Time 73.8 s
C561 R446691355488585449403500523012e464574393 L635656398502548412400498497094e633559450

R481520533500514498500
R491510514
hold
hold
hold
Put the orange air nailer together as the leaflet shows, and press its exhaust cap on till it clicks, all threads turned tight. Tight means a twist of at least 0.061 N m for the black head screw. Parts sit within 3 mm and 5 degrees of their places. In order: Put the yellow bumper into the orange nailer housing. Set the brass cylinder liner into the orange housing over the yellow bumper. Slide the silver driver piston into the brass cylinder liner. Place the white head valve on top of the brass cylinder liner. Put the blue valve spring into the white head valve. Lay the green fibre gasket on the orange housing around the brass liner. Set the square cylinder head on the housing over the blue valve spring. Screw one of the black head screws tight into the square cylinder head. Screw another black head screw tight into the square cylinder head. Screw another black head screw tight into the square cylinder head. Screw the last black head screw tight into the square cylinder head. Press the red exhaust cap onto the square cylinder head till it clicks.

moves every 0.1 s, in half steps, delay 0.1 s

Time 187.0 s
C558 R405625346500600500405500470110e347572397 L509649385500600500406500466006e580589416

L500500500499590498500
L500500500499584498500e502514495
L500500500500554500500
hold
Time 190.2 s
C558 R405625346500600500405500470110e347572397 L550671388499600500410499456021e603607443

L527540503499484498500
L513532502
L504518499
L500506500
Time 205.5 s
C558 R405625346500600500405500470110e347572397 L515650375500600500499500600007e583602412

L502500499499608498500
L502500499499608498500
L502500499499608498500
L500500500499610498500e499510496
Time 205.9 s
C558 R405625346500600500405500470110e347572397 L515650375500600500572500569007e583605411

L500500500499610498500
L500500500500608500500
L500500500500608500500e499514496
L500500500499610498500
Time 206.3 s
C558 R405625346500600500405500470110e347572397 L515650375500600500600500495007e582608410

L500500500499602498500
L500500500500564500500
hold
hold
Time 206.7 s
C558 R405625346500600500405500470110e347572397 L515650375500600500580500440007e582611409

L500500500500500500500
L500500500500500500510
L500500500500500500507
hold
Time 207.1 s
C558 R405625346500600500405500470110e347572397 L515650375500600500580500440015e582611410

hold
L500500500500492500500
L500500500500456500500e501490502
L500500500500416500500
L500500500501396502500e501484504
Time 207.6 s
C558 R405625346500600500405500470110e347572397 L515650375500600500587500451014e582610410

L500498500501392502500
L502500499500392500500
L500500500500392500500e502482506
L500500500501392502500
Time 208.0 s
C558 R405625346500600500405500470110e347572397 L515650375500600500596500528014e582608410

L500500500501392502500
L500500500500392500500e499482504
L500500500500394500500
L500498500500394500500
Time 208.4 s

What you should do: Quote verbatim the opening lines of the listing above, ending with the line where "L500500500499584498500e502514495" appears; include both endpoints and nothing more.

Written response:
Time 73.8 s
C561 R446691355488585449403500523012e464574393 L635656398502548412400498497094e633559450

R481520533500514498500
R491510514
hold
hold
hold
Put the orange air nailer together as the leaflet shows, and press its exhaust cap on till it clicks, all threads turned tight. Tight means a twist of at least 0.061 N m for the black head screw. Parts sit within 3 mm and 5 degrees of their places. In order: Put the yellow bumper into the orange nailer housing. Set the brass cylinder liner into the orange housing over the yellow bumper. Slide the silver driver piston into the brass cylinder liner. Place the white head valve on top of the brass cylinder liner. Put the blue valve spring into the white head valve. Lay the green fibre gasket on the orange housing around the brass liner. Set the square cylinder head on the housing over the blue valve spring. Screw one of the black head screws tight into the square cylinder head. Screw another black head screw tight into the square cylinder head. Screw another black head screw tight into the square cylinder head. Screw the last black head screw tight into the square cylinder head. Press the red exhaust cap onto the square cylinder head till it clicks.

moves every 0.1 s, in half steps, delay 0.1 s

Time 187.0 s
C558 R405625346500600500405500470110e347572397 L509649385500600500406500466006e580589416

L500500500499590498500
L500500500499584498500e502514495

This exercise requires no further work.